MEDIA RELEASE: NEW MINISTER, SAME BLACK HOLE: ANSWERS & ACTION REQUIRED ON CITIZENSHIP DELAYS
TONY BURKE MP
SHADOW MINISTER FOR THE ENVIRONMENT AND WATER
SHADOW MINISTER FOR CITIZENSHIP AND MULTICULTURAL AUSTRALIA
SHADOW MINISTER FOR THE ARTS
MEMBER FOR WATSON
JULIAN HILL MP
MEMBER FOR BRUCE
NEW MINISTER, SAME BLACK HOLE: ANSWERS & ACTION REQUIRED ON CITIZENSHIP DELAYS
The new Minister for Citizenship, David Coleman, must urgently explain what steps he will take to clear the massive back log of citizenship applications.
Unpublished information obtained from the Department of Home Affairs shows that the backlog of Australian permanent residents stuck, their lives in limbo, has ballooned to a record high of 242,606 people.
Fairfax Media recently reported mysterious changes in approval rates for certain groups that the Minister must explain – everyone living in Australia has a right to be treated fairly under the law.
For example, for Australian permanent residents who were born in China:
- in the last five years there was a 72% average approval rate, as compared to applications lodged, yet
- the available data for 2017/18 shows approvals have suddenly plummeted with less than 20% approved as compared to applications lodged.

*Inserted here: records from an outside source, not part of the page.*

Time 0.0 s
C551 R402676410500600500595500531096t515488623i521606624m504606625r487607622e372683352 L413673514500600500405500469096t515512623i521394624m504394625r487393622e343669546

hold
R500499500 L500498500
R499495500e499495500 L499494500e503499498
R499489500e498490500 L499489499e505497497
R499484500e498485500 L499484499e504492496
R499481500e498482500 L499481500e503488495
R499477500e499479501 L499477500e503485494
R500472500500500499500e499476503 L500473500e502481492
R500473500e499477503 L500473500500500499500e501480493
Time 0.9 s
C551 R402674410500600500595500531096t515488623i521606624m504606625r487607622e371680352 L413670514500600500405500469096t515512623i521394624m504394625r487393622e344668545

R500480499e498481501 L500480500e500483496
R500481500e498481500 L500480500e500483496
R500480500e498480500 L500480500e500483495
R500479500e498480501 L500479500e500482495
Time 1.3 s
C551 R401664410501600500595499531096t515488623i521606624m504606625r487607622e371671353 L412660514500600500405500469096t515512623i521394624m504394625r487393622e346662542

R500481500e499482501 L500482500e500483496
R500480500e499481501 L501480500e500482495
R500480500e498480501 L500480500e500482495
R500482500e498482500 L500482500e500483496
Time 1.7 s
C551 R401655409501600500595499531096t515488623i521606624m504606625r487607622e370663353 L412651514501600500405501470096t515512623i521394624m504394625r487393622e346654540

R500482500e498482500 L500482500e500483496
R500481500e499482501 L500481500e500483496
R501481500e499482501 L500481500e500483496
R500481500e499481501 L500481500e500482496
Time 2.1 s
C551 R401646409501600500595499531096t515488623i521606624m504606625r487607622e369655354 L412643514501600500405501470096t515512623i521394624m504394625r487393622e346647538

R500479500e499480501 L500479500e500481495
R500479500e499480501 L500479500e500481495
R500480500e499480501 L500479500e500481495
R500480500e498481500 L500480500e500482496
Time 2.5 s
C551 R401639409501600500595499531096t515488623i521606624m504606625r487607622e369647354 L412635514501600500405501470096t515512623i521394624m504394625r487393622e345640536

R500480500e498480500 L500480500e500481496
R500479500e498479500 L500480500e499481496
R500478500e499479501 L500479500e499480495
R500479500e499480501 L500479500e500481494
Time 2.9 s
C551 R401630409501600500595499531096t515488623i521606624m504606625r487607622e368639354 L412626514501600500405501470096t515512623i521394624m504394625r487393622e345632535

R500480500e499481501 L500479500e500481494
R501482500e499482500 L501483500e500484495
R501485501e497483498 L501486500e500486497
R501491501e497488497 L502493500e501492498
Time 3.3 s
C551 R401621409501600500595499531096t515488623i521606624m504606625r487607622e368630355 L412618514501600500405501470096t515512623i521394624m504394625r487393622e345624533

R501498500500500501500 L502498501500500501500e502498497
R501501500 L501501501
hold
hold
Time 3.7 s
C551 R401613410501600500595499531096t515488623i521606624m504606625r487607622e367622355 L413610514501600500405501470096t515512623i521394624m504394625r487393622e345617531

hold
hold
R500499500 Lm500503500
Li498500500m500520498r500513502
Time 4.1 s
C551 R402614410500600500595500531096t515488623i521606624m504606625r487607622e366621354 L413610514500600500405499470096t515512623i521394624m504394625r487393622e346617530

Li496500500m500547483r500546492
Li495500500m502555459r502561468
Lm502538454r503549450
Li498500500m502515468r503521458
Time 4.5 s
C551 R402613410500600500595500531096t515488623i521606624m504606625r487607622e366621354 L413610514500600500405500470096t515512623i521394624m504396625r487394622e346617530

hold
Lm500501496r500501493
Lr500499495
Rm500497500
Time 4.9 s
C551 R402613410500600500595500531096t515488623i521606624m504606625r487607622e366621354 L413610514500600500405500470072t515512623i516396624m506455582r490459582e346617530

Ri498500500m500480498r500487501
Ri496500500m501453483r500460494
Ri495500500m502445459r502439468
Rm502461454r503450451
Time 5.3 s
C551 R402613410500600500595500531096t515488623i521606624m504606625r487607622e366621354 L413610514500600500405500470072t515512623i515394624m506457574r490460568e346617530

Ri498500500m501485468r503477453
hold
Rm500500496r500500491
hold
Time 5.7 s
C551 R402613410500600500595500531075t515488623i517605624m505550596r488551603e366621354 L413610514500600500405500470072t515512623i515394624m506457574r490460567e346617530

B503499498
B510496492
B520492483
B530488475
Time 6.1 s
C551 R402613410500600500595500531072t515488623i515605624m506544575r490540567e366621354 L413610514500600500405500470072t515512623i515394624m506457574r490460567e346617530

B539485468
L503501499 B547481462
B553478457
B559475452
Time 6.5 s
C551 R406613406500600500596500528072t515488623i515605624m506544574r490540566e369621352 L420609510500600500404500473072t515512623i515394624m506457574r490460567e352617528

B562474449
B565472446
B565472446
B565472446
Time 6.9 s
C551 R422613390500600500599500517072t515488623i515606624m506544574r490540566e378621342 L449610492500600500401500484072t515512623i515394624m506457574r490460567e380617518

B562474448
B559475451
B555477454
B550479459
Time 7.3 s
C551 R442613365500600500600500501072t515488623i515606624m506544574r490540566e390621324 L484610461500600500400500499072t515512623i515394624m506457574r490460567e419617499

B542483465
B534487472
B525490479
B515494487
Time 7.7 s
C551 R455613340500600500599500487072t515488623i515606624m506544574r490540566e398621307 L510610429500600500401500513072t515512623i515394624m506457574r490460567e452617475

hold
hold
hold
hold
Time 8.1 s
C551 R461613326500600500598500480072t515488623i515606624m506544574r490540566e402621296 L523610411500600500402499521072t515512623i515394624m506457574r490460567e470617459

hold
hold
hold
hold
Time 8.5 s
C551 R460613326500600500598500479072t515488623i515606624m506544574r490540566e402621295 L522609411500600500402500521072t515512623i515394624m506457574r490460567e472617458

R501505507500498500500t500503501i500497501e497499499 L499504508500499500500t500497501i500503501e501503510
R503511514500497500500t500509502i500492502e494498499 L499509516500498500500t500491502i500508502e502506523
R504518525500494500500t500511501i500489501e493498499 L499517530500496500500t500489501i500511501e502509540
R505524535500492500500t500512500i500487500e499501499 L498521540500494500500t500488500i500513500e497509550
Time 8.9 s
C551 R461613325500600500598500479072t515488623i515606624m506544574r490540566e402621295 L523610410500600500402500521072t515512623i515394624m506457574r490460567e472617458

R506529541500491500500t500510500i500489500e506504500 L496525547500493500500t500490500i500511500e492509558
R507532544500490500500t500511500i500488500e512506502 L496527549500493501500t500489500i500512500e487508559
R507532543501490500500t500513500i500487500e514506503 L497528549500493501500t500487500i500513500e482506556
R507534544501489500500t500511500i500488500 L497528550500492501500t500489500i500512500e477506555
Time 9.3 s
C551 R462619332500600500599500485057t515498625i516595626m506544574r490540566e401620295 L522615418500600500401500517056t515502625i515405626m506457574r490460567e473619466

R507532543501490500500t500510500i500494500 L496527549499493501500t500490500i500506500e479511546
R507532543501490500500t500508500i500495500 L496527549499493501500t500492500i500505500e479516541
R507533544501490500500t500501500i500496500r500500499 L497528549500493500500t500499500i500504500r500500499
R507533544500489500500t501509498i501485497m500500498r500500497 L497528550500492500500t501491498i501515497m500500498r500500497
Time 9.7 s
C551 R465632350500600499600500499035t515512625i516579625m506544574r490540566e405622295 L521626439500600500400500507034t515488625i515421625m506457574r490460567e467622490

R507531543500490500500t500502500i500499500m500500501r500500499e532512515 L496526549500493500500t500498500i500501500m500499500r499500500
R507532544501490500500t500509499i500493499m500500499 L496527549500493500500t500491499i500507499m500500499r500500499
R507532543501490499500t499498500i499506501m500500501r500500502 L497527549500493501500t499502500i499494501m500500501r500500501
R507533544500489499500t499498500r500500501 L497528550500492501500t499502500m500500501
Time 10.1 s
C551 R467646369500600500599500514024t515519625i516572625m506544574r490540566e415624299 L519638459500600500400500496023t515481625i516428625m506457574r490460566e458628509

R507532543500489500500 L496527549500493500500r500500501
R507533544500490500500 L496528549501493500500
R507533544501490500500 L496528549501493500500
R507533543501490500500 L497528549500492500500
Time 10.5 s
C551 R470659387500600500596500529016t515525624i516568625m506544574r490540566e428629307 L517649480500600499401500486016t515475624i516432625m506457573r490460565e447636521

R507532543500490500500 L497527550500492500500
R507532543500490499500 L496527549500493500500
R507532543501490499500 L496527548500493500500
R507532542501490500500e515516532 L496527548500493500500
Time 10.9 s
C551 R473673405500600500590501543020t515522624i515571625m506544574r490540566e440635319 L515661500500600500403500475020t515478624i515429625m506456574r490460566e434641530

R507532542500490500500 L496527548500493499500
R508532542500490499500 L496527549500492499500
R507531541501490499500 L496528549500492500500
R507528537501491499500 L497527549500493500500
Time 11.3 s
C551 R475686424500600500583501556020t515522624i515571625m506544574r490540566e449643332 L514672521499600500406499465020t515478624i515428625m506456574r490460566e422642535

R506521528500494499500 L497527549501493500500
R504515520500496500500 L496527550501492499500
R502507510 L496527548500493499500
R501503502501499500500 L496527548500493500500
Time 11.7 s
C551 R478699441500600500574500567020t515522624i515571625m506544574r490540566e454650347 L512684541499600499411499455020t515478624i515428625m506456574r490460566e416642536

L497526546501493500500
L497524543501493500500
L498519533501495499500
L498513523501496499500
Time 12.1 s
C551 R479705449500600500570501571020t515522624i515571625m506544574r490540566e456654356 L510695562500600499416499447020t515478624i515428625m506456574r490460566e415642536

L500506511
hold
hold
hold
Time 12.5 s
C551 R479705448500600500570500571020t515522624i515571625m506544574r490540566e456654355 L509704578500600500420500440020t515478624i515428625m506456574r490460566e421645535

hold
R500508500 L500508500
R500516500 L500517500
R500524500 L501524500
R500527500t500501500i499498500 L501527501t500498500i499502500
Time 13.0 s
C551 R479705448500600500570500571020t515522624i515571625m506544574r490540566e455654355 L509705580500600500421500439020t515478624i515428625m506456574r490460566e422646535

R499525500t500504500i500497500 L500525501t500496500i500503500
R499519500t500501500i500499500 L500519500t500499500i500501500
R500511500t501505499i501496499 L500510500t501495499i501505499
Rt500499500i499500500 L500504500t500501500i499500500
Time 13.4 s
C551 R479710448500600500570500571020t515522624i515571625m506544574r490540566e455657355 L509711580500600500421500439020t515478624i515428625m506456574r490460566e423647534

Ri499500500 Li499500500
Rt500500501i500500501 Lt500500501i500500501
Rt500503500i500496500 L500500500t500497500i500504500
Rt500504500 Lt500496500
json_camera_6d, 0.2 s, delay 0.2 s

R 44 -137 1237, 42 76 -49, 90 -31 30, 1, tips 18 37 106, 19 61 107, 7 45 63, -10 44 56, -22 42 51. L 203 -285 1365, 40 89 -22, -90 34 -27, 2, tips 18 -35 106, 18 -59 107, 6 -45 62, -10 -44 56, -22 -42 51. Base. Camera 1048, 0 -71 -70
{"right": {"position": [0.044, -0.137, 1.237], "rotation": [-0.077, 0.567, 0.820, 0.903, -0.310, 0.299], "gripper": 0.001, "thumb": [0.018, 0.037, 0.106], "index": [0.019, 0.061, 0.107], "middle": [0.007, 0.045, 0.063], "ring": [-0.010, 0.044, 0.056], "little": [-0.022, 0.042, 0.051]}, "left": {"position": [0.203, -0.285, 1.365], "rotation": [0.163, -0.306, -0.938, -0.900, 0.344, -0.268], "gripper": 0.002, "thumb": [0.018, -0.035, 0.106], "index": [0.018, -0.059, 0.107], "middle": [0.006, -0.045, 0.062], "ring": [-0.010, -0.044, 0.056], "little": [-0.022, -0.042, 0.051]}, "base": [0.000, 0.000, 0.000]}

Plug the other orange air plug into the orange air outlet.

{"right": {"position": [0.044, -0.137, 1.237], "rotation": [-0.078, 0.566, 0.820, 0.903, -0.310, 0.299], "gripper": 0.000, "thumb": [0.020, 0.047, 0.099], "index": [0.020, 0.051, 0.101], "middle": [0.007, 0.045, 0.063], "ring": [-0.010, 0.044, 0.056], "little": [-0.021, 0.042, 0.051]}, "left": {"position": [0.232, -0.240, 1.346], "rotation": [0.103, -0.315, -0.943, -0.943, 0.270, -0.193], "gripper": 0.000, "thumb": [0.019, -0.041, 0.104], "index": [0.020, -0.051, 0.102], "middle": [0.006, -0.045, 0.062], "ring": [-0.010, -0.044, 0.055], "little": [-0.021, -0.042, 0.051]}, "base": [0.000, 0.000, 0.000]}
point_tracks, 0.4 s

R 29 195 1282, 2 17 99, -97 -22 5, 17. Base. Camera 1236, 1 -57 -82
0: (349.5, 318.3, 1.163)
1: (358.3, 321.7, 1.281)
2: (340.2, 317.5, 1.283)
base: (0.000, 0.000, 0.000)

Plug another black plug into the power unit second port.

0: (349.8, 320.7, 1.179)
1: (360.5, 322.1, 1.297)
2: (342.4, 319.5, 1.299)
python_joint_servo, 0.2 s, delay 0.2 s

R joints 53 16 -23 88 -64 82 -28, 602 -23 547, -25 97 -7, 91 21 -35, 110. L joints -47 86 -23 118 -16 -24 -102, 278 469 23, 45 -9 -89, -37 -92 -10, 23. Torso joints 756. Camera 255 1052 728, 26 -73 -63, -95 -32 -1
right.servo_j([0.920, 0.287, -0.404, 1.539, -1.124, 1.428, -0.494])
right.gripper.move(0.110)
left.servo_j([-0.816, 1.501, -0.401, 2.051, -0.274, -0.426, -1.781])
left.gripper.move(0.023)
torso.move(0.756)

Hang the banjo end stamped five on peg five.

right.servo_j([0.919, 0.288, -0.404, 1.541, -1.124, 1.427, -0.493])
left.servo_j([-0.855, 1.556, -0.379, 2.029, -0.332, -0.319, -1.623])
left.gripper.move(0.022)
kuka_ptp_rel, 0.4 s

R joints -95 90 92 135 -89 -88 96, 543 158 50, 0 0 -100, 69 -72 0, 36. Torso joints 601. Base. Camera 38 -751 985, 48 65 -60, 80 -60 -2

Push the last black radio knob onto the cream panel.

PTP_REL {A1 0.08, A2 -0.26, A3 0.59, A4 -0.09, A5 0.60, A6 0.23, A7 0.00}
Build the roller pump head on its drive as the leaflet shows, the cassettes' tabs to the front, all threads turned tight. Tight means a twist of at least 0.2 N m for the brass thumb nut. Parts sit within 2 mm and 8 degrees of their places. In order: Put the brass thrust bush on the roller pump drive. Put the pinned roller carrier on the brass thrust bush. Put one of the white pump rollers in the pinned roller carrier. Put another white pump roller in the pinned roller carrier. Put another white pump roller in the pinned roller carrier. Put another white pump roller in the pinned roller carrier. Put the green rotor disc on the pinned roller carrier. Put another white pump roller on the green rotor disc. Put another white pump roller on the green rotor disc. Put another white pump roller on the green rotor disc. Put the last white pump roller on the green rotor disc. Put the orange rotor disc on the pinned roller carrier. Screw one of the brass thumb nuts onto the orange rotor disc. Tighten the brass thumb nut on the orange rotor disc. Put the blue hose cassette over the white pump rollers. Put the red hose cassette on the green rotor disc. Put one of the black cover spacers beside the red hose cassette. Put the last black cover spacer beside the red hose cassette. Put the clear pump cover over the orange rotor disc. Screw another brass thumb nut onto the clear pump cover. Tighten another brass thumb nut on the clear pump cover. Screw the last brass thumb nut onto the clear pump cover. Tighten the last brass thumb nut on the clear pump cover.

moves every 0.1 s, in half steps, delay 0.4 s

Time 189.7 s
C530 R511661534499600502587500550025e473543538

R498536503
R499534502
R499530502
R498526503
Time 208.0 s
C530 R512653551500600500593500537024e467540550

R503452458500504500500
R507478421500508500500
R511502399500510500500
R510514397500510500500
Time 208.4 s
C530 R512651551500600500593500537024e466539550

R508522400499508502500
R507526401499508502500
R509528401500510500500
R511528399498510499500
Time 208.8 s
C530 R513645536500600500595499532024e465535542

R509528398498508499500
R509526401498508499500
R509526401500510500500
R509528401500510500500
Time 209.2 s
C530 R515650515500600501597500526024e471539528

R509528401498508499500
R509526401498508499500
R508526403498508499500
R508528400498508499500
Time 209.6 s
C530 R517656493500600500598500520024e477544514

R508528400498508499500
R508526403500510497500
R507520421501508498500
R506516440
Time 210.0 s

Despite the mounting evidence that something is seriously wrong, no adequate explanation has been given as to the growing queue and delays.
While the Turnbull government was falling to pieces, the previous Minister Alan Tudge gave a unnoticed train wreck interview on ABC radio tried to claim there was a “massive spike in applications over the last few years”.
Yet that's just not true: the official data shows a steady, normal increase on average over five years of 7.3% each year.
The only spike is in the queue of people in the black hole of the department.
Since the 2016 Federal Election alone this is a 428% increase in the queue despite only a 21% increase in the number of applications lodged.
Over the last four years, the number of applications for citizenship lodged by humanitarian arrivals has dropped 21%, and in 2017/18 only 3.9% of conferrals approved were for humanitarian arrivals.
The scandal continues to grow, communities are hurting and the new Minister’s first priority must be to explain what he will do to fix this mess.